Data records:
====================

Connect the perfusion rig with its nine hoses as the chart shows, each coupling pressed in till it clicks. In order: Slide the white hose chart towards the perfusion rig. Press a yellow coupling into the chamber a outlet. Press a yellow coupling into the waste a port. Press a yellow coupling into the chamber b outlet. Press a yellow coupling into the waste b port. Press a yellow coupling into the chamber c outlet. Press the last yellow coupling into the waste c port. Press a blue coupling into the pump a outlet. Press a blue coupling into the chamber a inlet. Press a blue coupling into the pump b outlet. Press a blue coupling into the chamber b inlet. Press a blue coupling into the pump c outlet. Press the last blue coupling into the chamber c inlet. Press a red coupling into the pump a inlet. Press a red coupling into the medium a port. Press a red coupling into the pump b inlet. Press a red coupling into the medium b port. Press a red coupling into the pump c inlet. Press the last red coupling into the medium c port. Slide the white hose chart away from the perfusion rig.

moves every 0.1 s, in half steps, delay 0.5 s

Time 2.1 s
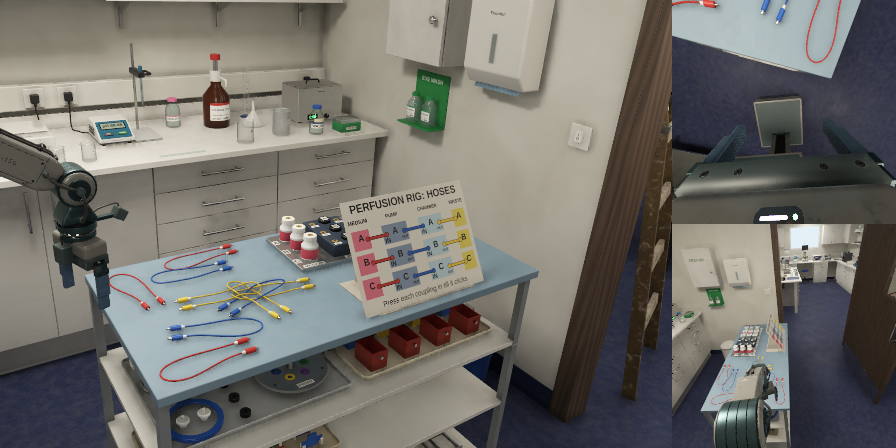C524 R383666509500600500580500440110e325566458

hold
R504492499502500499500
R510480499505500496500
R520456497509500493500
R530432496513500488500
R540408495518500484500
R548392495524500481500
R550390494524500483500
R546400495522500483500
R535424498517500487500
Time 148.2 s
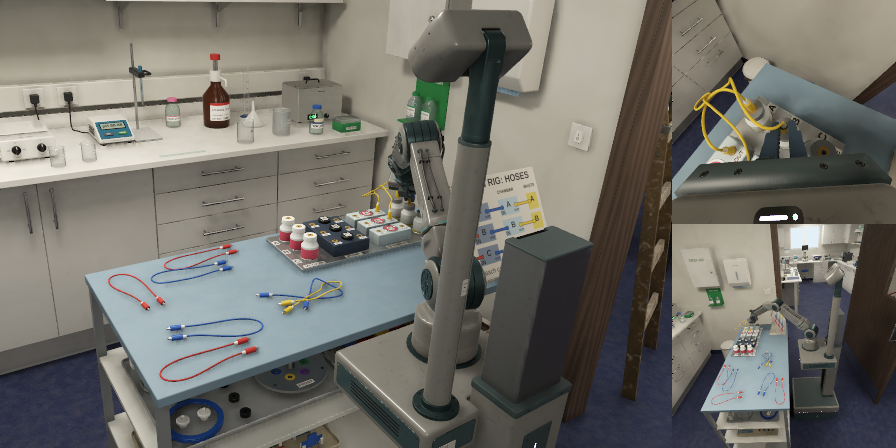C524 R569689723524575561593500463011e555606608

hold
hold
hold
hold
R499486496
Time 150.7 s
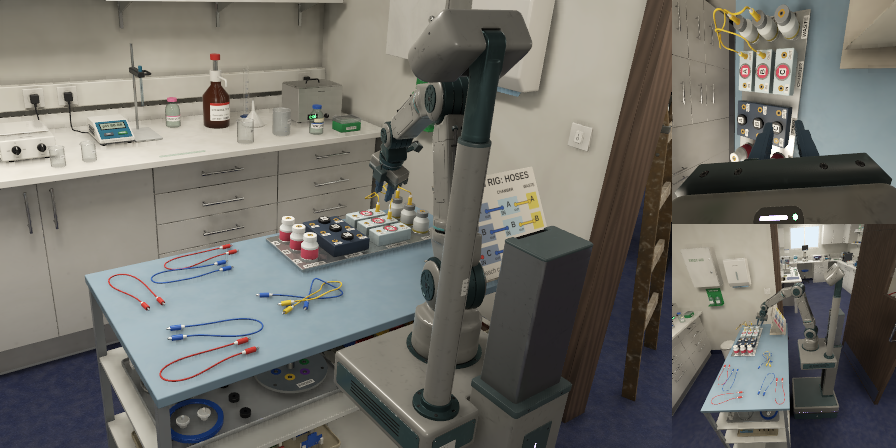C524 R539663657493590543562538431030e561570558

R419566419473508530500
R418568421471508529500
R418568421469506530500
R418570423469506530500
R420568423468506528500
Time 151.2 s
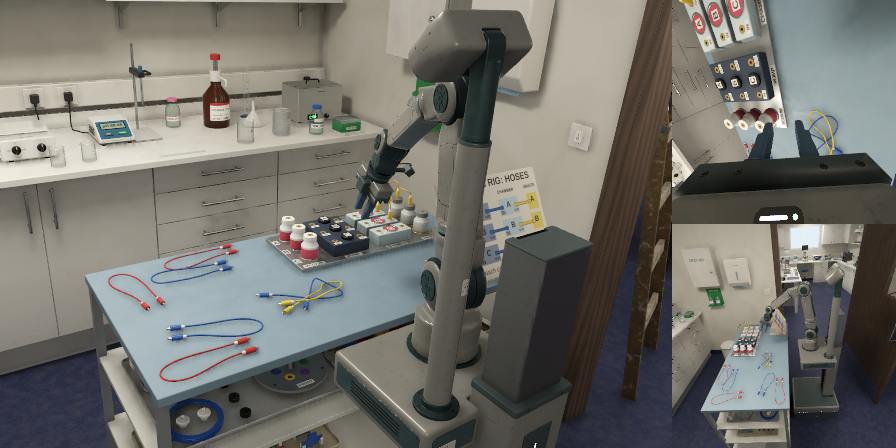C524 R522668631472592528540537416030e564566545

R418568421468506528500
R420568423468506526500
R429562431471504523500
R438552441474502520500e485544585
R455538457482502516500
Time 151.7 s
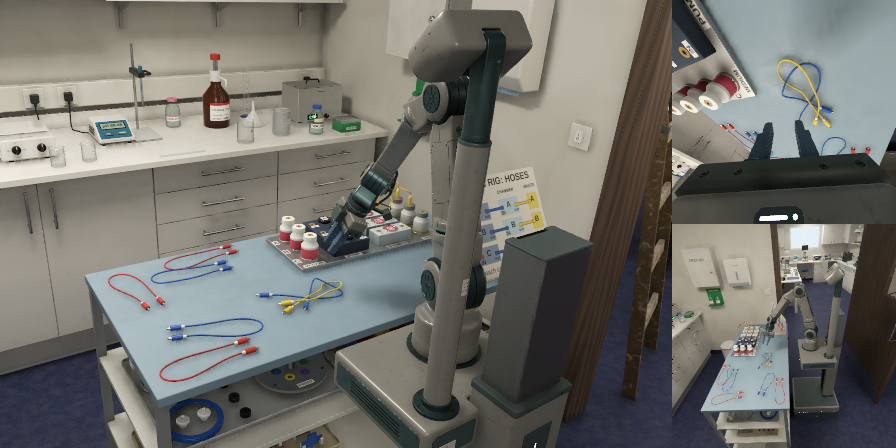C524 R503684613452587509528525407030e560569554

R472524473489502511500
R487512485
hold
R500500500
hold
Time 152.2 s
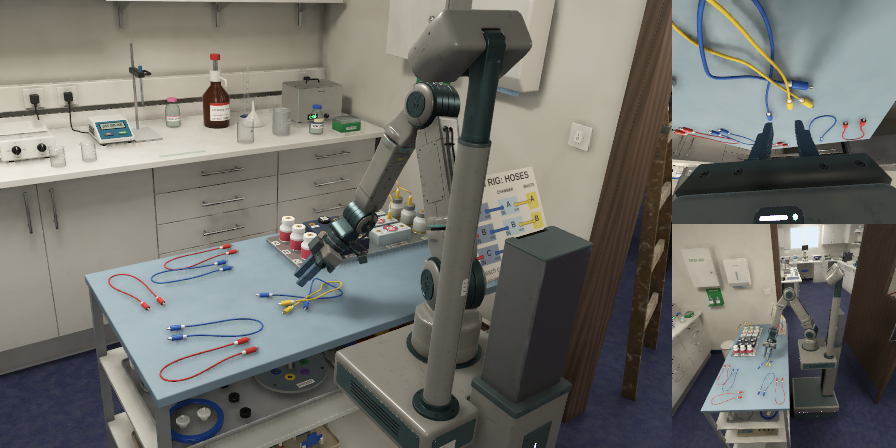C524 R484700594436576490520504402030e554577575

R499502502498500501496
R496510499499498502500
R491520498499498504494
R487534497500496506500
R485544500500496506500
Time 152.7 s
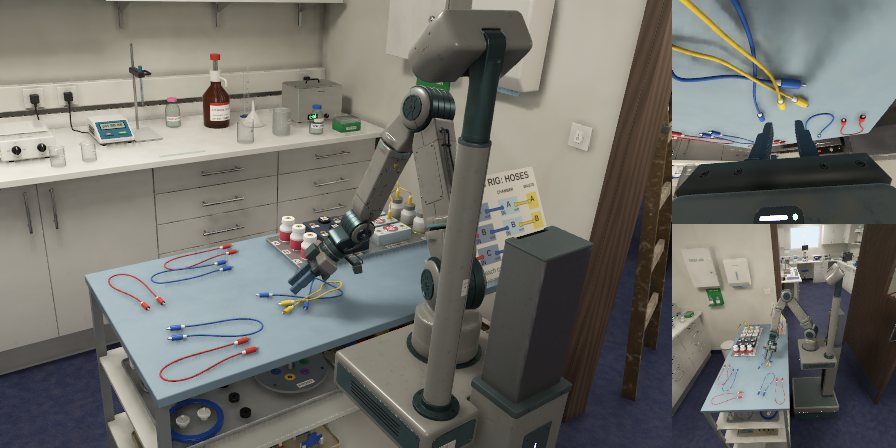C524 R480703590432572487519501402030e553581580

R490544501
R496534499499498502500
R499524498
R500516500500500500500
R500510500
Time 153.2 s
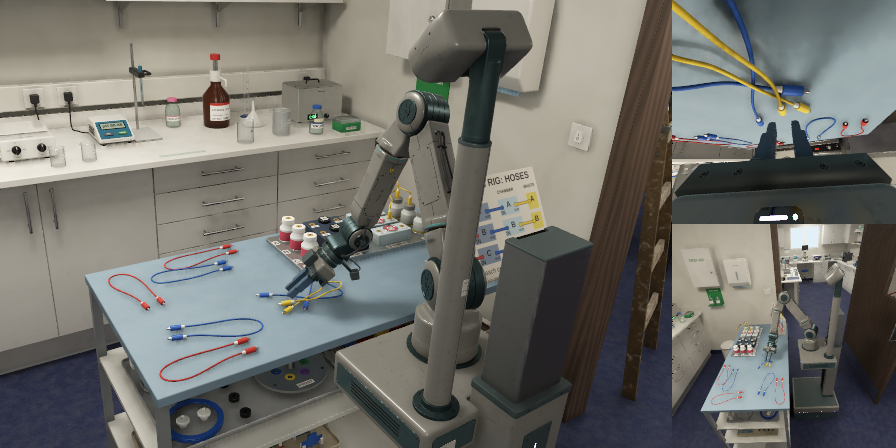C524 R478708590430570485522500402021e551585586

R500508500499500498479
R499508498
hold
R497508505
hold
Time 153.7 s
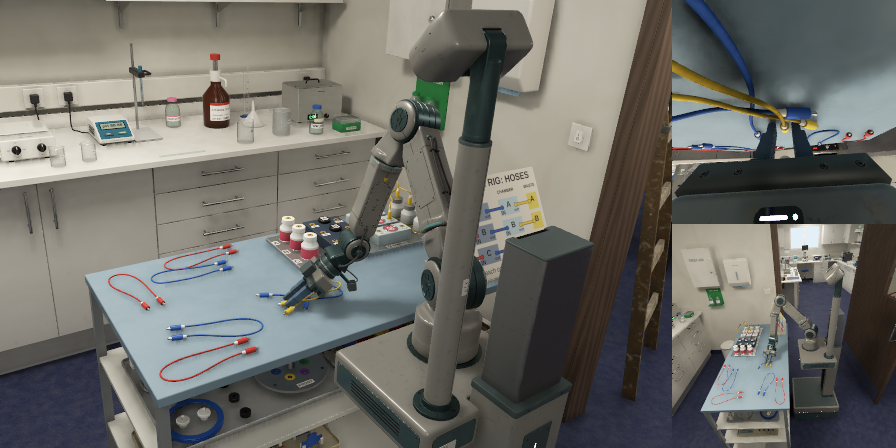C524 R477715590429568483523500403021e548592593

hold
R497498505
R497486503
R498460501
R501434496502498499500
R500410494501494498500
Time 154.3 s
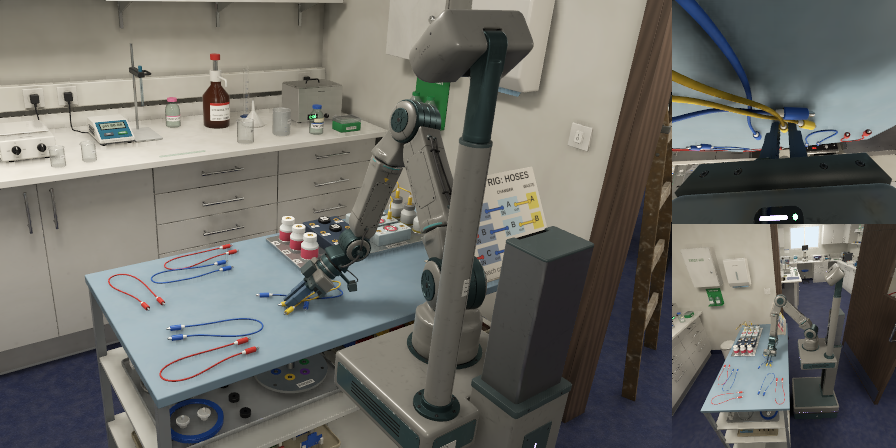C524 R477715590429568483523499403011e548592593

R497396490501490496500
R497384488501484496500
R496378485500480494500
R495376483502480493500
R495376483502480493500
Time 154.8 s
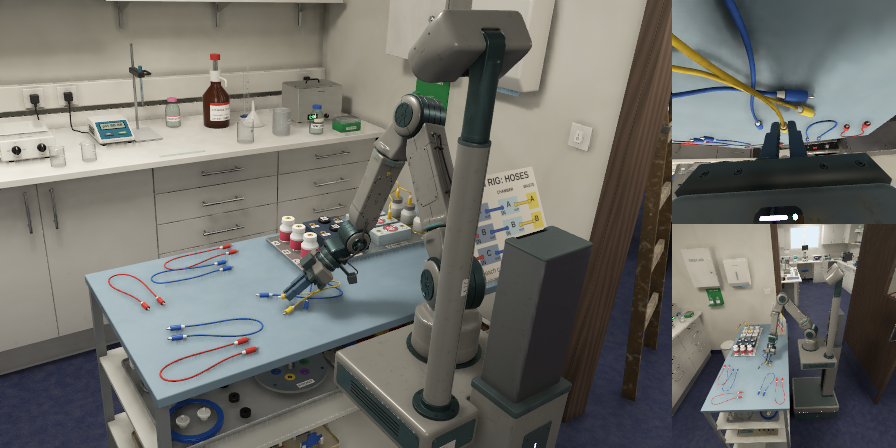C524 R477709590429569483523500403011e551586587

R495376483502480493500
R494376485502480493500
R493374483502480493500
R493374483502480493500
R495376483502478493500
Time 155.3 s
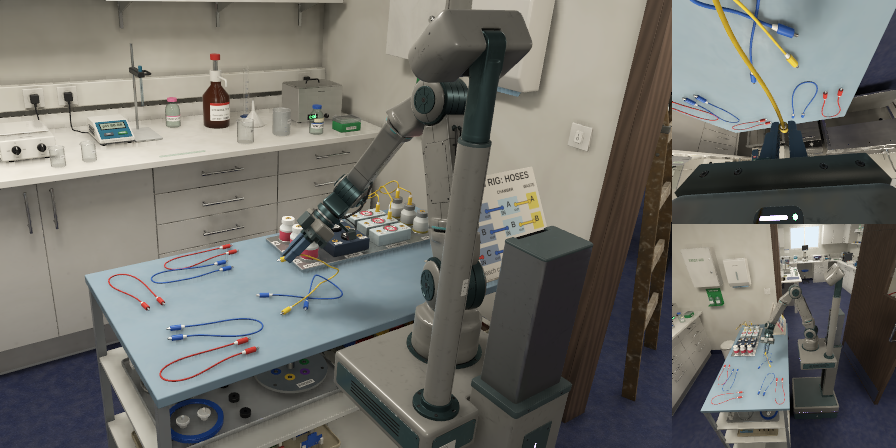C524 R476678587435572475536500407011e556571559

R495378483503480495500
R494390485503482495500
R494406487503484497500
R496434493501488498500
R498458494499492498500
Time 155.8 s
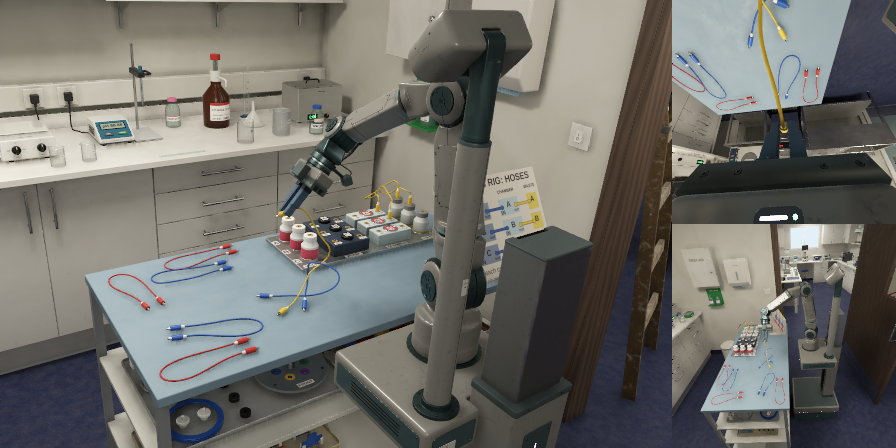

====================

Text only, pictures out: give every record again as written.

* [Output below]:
Connect the perfusion rig with its nine hoses as the chart shows, each coupling pressed in till it clicks. In order: Slide the white hose chart towards the perfusion rig. Press a yellow coupling into the chamber a outlet. Press a yellow coupling into the waste a port. Press a yellow coupling into the chamber b outlet. Press a yellow coupling into the waste b port. Press a yellow coupling into the chamber c outlet. Press the last yellow coupling into the waste c port. Press a blue coupling into the pump a outlet. Press a blue coupling into the chamber a inlet. Press a blue coupling into the pump b outlet. Press a blue coupling into the chamber b inlet. Press a blue coupling into the pump c outlet. Press the last blue coupling into the chamber c inlet. Press a red coupling into the pump a inlet. Press a red coupling into the medium a port. Press a red coupling into the pump b inlet. Press a red coupling into the medium b port. Press a red coupling into the pump c inlet. Press the last red coupling into the medium c port. Slide the white hose chart away from the perfusion rig.

moves every 0.1 s, in half steps, delay 0.5 s

Time 2.1 s
C524 R383666509500600500580500440110e325566458

hold
R504492499502500499500
R510480499505500496500
R520456497509500493500
R530432496513500488500
R540408495518500484500
R548392495524500481500
R550390494524500483500
R546400495522500483500
R535424498517500487500
Time 148.2 s
C524 R569689723524575561593500463011e555606608

hold
hold
hold
hold
R499486496
Time 150.7 s
C524 R539663657493590543562538431030e561570558

R419566419473508530500
R418568421471508529500
R418568421469506530500
R418570423469506530500
R420568423468506528500
Time 151.2 s
C524 R522668631472592528540537416030e564566545

R418568421468506528500
R420568423468506526500
R429562431471504523500
R438552441474502520500e485544585
R455538457482502516500
Time 151.7 s
C524 R503684613452587509528525407030e560569554

R472524473489502511500
R487512485
hold
R500500500
hold
Time 152.2 s
C524 R484700594436576490520504402030e554577575

R499502502498500501496
R496510499499498502500
R491520498499498504494
R487534497500496506500
R485544500500496506500
Time 152.7 s
C524 R480703590432572487519501402030e553581580

R490544501
R496534499499498502500
R499524498
R500516500500500500500
R500510500
Time 153.2 s
C524 R478708590430570485522500402021e551585586

R500508500499500498479
R499508498
hold
R497508505
hold
Time 153.7 s
C524 R477715590429568483523500403021e548592593

hold
R497498505
R497486503
R498460501
R501434496502498499500
R500410494501494498500
Time 154.3 s
C524 R477715590429568483523499403011e548592593

R497396490501490496500
R497384488501484496500
R496378485500480494500
R495376483502480493500
R495376483502480493500
Time 154.8 s
C524 R477709590429569483523500403011e551586587

R495376483502480493500
R494376485502480493500
R493374483502480493500
R493374483502480493500
R495376483502478493500
Time 155.3 s
C524 R476678587435572475536500407011e556571559

R495378483503480495500
R494390485503482495500
R494406487503484497500
R496434493501488498500
R498458494499492498500
Time 155.8 s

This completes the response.